As a prevailing party, Plaintiffs are entitled to recover post-offer costs as well. The court finds the provisions of Code of Civil Procedure section 998 not applicable, as the action settled rather than going to trial and leading to judgment. (Code Civ. Proc., § 998, subd. (e).) Nothing in the opposition to the motion otherwise establishes any right to a fee cut-off subsequent to the time of the offer, due to Defendant obtaining a better result via judgment. (Scott Co. of California v. Blount, Inc. (1999) 20 Cal.4th 1103, 1114; Duale v. Mercedes-Benz USA, LLC (2007) 148 Cal.App.4th 718, 726; see Dominguez v. American Suzuki Motor Corp. (2008) 160 Cal.App.4th 53, 60; Ellis Law Group, LLP v. Nevada City Sugar Loaf Properties, LLC (2014) 230 Cal.App.4th 244, 248.)

 

Plaintiff has “the burden of showing that the fees incurred [are] “’allowable,’ [are] ‘reasonably necessary to the conduct of the litigation,’ and [are] ‘reasonable in amount.’” (Levy v. Toyota Motor Sales, U.S.A., Inc. (1992) 4 Cal.App.4th 807, 816; Morris v. Hyundai Motor America (2019) 41 Cal.App.5th 24, 34.) The statute “requires the trial court to make an initial determination of the actual time expended; and then to ascertain whether under all the circumstances of the case the amount of actual time expended and the monetary charge being made for the time expended are reasonable. These circumstances may include, but are not limited to, factors such as the complexity of the case and procedural demands, the skill exhibited and the results achieved. If the time expended or the monetary charge being made for the time expended are not reasonable under all the circumstances, then the court must take this into account and award attorney fees in a lesser amount.” (Nightingale v. Hyundai Motor America (1994) 31 Cal.App.4th 99, 104.) The lodestar method for determination of fees applies. (Robertson v.
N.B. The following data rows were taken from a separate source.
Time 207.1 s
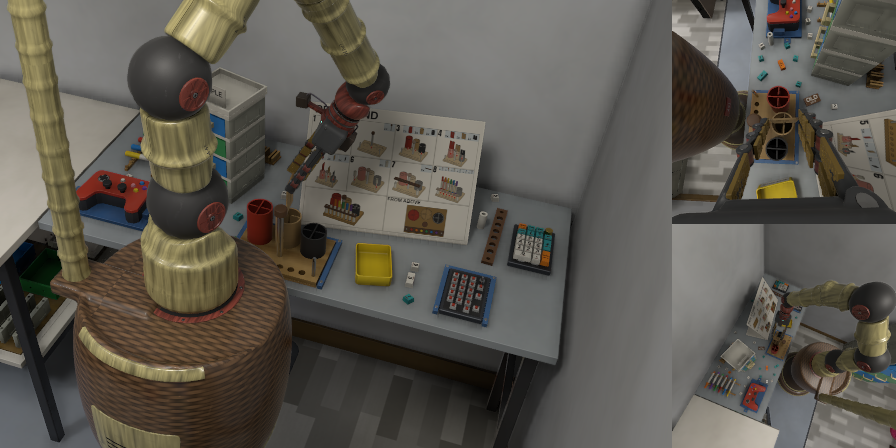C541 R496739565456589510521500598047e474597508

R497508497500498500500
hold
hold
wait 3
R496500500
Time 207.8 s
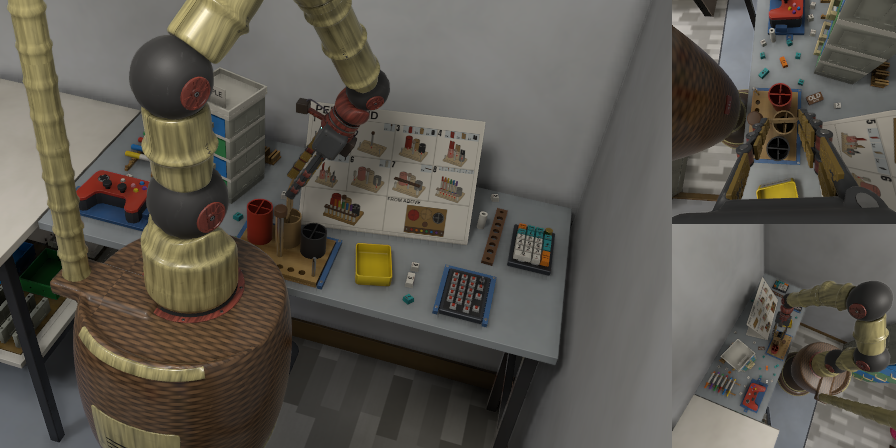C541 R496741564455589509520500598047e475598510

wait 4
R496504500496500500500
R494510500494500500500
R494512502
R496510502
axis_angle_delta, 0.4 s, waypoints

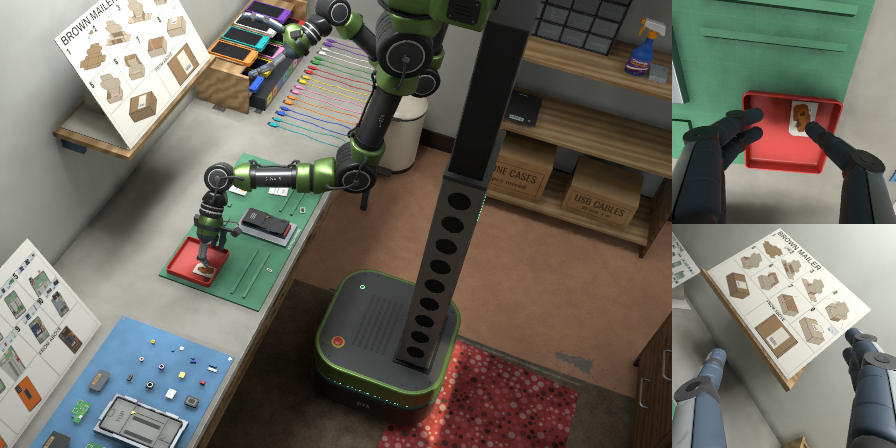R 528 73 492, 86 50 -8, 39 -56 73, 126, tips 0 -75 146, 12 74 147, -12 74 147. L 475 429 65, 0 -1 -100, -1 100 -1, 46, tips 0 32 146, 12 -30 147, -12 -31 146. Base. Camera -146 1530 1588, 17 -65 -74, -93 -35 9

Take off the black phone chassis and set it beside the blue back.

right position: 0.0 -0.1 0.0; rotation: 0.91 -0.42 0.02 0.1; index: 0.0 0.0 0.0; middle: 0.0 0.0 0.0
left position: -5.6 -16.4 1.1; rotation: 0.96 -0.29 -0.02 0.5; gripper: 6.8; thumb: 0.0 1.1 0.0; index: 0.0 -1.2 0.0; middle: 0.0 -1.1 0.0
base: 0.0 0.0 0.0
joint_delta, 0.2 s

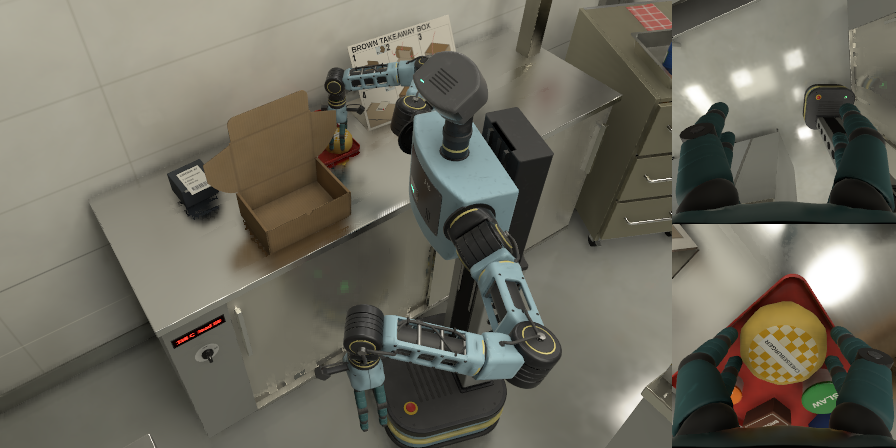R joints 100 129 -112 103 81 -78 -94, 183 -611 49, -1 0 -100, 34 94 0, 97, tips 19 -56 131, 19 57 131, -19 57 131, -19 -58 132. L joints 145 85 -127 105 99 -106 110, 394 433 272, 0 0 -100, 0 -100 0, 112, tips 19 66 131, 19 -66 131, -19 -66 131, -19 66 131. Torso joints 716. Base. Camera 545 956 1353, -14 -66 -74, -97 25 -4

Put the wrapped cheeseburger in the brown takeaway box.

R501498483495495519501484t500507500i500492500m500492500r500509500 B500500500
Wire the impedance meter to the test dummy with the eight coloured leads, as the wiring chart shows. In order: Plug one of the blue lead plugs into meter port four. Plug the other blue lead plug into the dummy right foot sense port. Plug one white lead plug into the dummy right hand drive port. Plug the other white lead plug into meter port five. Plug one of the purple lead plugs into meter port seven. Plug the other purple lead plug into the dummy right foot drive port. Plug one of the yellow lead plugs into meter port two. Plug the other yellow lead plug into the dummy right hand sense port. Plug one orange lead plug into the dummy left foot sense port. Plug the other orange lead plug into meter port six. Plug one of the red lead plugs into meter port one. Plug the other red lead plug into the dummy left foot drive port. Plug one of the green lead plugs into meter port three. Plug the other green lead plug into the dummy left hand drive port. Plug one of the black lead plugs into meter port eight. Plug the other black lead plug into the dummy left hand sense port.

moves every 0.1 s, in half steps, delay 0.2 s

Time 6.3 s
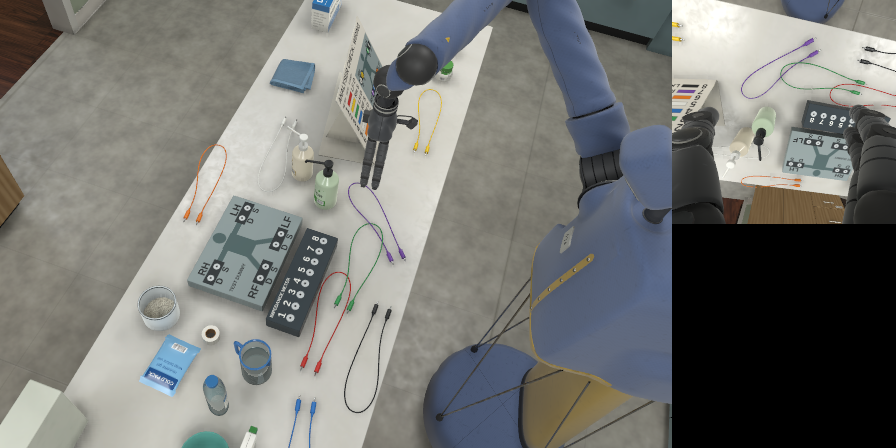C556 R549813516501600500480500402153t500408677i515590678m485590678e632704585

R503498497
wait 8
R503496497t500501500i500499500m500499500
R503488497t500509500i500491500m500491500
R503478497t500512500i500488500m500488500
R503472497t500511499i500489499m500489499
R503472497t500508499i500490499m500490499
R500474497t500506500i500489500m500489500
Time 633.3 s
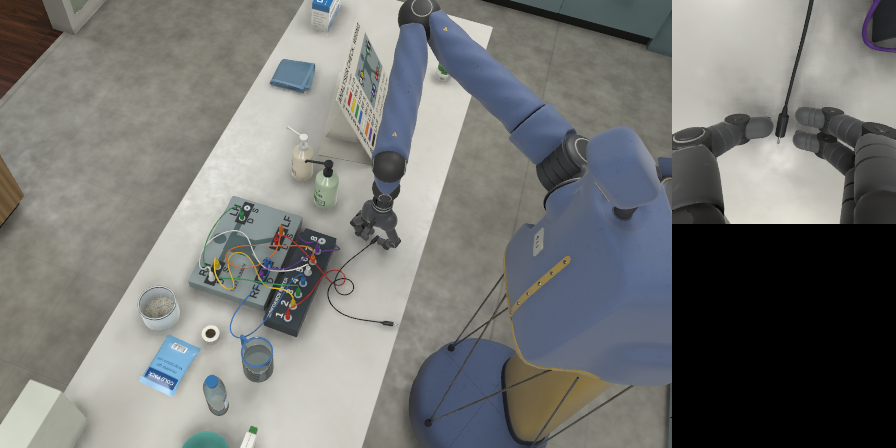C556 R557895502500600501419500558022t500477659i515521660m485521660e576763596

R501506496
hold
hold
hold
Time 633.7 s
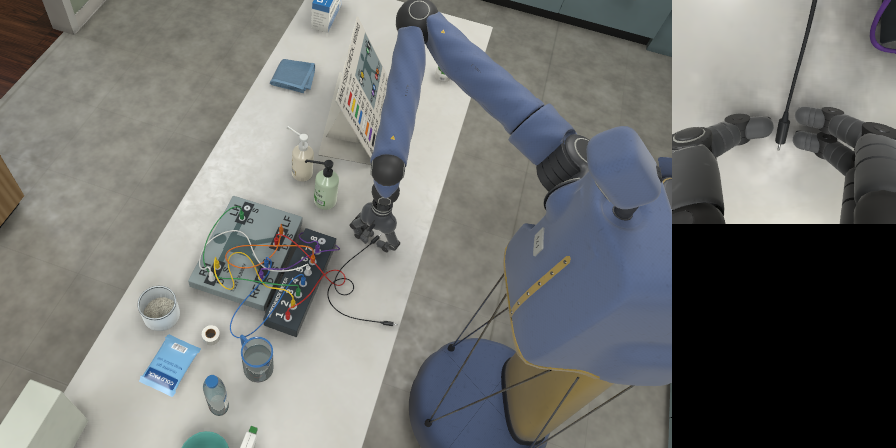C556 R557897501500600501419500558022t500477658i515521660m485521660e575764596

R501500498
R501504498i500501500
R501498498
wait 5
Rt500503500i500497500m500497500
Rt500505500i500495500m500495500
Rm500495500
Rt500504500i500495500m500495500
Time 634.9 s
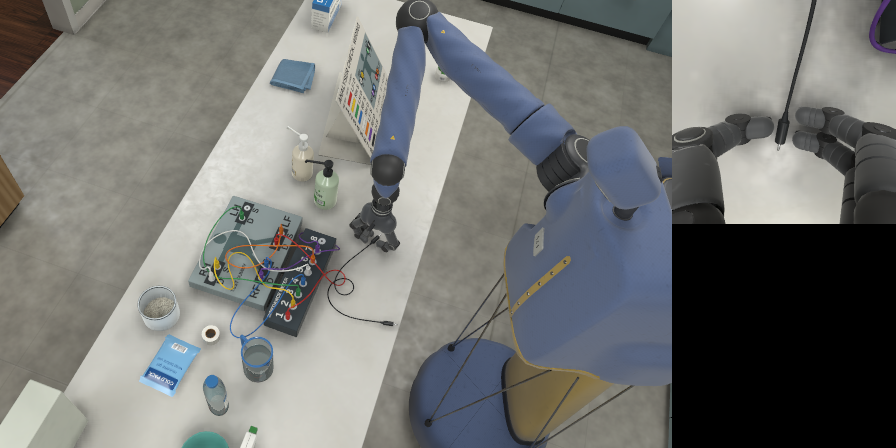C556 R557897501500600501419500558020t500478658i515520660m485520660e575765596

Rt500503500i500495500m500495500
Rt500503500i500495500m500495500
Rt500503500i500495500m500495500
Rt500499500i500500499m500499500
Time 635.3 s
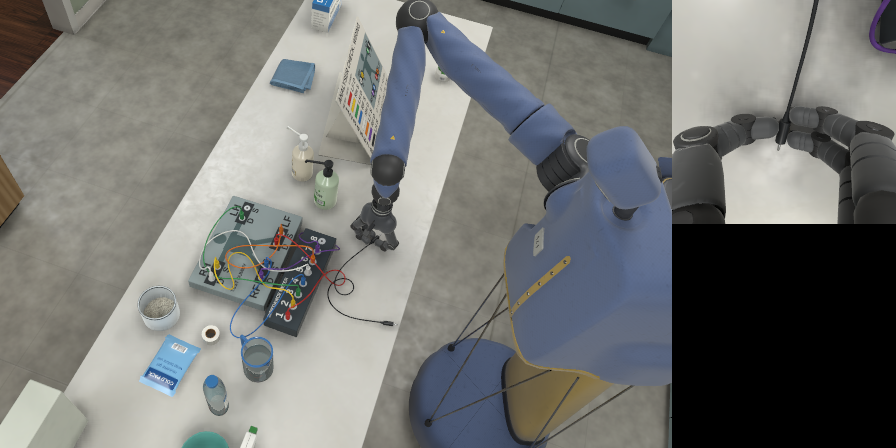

Fleetwood Travel Trailers of California, Inc. (2006) 144 Cal.App.4th 785, 819.)

 

“‘[T]he lodestar is the basic fee for comparable legal services in the community; it may be adjusted by the court based on factors including, as relevant herein, (1) the novelty and difficulty of the questions involved, (2) the skill displayed in presenting them, (3) the extent to which the nature of the litigation precluded other employment by the attorneys, (4) the contingent nature of the fee award. [Citation.] The purpose of such adjustment is to fix a fee at the fair market value for the particular action. In effect, the court determines, retrospectively, whether the litigation involved a contingent risk or required extraordinary legal skill justifying augmentation of the unadorned lodestar in order to approximate the fair market rate for such services.’” (Graciano v. Robinson Ford Sales, Inc. (2006) 144 Cal.App.4th 140, 154.)

 

The reasonableness of attorney fees lies within the discretion of the trial court. (PLCM Group v. Drexler (2000) 22 Cal.4th 1084, 1096.) The court makes it determination based on the consideration of a number of factors, including, “the nature of the litigation, its difficulty, the amount involved, the skill required in its handling, the skill employed, the attention given, the success or failure, and other circumstances in the case.” (Ibid.) The court should apply an objective standard of reasonableness. (Id. at p. 1098.) “A fee request that appears unreasonably inflated is a special circumstance permitting the trial court to reduce the award or deny one altogether.” (Serrano v. Unruh (1982) 32 Cal.3d 621, 635.) The court adheres to the “market rate” approach for contingency cases, and finds the “Laffey” charts general and only suggestive. (Pasternack v. McCullough (2021) 65 Cal.App.5th 1050, 1057; Center for Biological Diversity v. County of San Bernardino (2010) 188 Cal.App.4th 603, 619-620.)

 

Counsel lists billable rates of $350/hour for attorney Sena Hori and $550/hour for Alex Cha. Counsel identifies a total of 69 hours—Hori for 41.5 hours billed; Cha for 27.5 hours. The $3,000 request for the subject motion is listed in the declaration as an entry by Cha for four hours. The remaining amount to bring the total to $3,000 falls under the costs for the reply and appearance. Plaintiff seeks a 1.25 times multiplier applied to the $29,650 base for an additional $7,412.50, as well as $1,180.47 in identified costs.

 

Hyundai in opposition, while not disputing the right to recovery, offers no suggested reasonable counter amount, and instead challenges the reasonableness of specific entries, and denial of any multiplier enhancement, given the “simple” and “routine” nature of the action and experience of counsel. Hyundai also challenges the range of hourly rates, and asserts that associate Hori in fact works for Wood Smith Henning & Berman, LLP, a firm not identifying lemon law as a specialty practice of the firm, thereby diminishing the recoverable rate. Hyundai also takes issue with Cha only listing lemon law practice for two years, thereby also lowering any reasonable rate to “no more than $300 per hour” for such work. The suggested rate is commensurate with contract defense work billing at $200-$250/hour.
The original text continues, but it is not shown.